First, a little more on the market outlook, which predicts
13% compound annual growth rate (CAGR) for small cars and a 7% CAGR for small crossover vehicles between now and 2015 in the U.S., as large cars, SUVs and pickups are expected to see a CAGR of just 2%, respectively, in that time. The study also finds that pickup-truck sales will be hurt by the continuing housing crisis. U.S. pickup sales for 2011 are estimated to reach only 1.7 million units, well below the recent peak of 2.9 million in 2006.
But it turns out that weak demand in the US, driven by under- and unemployment, a weak housing market and a slow recovery, is only part of the industry’s challenge. John Hoffecker, managing director at AlixPartners sets the stage:
It’s a cliché, but the auto industry really does face a ‘brave new world,’ and the differentiators for winning in the world we are transitioning to will be significantly different from the past.The good news is that most of the U.S. players now have their costs in line to capitalize on a slow, steady sales recovery. On the other hand, the industry is facing some truly momentous, and momentously expensive, decisions on everything from powertrain choices to emerging markets; and for OEMs to count on a U.S. sales bubble like in the last cycle – artificially-induced to begin with – to help fund all that is wishful thinking at best.
Technologically, the auto industry could well be on the cusp of its biggest set of changes since the invention of the internal-combustion engine more than 100 years ago. This will put unprecedented pressure on all players to pick the right business models, the right legal and capital structures, and the right partners. And, this all comes at a time of potential margin erosion as the industry, in general, shifts to smaller vehicles, both for regulatory and consumer-preference reasons. Preventing that erosion will be key.
What makes a convergence of technological and sales challenges so potentially dangerous, is what AlixPartners calls “competitive convergence”:
One of the striking features of the new automotive industry is the convergence among competitors around the globe in areas including cost, quality, production processes, supply chain, management expertise and, last but not least, profitability. Profitability parity is evidenced by the fact that last year earnings-before-income-taxes (EBIT) margins for automakers globally clustered in a tight band ranging from 4.3% to 5.7% — with OEMs in China and India at 5.2%, while suppliers from China and India enjoyed an EBIT margin of 7.5%, the highest in the world.

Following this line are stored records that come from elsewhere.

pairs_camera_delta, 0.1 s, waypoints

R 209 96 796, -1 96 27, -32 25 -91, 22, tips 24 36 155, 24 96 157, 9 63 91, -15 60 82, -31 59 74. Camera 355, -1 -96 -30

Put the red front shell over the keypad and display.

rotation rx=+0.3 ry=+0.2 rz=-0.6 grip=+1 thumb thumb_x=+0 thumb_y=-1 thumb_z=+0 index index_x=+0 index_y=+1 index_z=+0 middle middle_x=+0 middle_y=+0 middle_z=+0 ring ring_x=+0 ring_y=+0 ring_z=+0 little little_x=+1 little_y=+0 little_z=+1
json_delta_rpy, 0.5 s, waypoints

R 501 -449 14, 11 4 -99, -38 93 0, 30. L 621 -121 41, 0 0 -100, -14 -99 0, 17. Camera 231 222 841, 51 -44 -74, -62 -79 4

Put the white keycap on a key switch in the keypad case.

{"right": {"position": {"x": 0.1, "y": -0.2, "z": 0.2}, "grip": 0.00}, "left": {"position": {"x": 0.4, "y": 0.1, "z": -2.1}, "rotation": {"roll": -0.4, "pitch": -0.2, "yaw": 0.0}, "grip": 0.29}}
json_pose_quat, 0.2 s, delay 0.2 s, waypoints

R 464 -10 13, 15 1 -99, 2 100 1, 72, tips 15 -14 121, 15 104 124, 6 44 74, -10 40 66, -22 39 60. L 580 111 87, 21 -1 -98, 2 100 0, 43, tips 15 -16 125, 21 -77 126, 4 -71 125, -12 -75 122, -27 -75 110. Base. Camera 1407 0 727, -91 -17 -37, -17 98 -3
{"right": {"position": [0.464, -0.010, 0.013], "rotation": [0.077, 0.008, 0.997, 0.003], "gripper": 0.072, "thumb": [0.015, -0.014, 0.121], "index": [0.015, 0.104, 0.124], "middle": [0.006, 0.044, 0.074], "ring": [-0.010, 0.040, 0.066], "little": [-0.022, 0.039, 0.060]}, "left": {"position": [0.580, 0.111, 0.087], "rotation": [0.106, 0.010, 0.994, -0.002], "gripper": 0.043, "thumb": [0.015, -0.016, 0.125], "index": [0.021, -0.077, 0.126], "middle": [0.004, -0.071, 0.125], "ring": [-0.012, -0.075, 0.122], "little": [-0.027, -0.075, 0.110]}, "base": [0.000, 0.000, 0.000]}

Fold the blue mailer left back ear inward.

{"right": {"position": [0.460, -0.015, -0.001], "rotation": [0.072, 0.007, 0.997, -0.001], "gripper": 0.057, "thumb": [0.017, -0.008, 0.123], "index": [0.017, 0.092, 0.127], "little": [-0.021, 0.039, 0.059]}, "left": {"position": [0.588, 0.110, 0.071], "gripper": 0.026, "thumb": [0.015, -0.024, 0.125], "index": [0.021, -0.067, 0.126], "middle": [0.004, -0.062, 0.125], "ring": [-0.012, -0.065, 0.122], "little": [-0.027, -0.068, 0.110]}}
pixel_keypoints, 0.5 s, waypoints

This competitive convergence, the study says, will require big leaps forward in differentiators such as consumer-focused innovation, product-development excellence, truly strategic partnerships at various places around the globe, careful brand-building and, perhaps above all else, a general focus on speed – in achieving either first-mover advantage or fast-follower leverage.
With the bulk of sales growth shifting to emerging markets, commodity costs rising and overcapacity lingering, the US market is hardly the engine that drove the global auto business that it once was. It’s still hugely important, as the second largest national market in the world, but the case for bearish behavior in the US market is strong. The real question in my mind after reviewing this report is: how will the automakers respond? Will our debt-weakened demand be met with a malaise of underinvestment? Given the technological arms race, one would hope not, but rising costs (from technology and raw materials) and sluggish demand do not make for a great combination. Consumers have nearly as much reason for concern here as the automakers themselves…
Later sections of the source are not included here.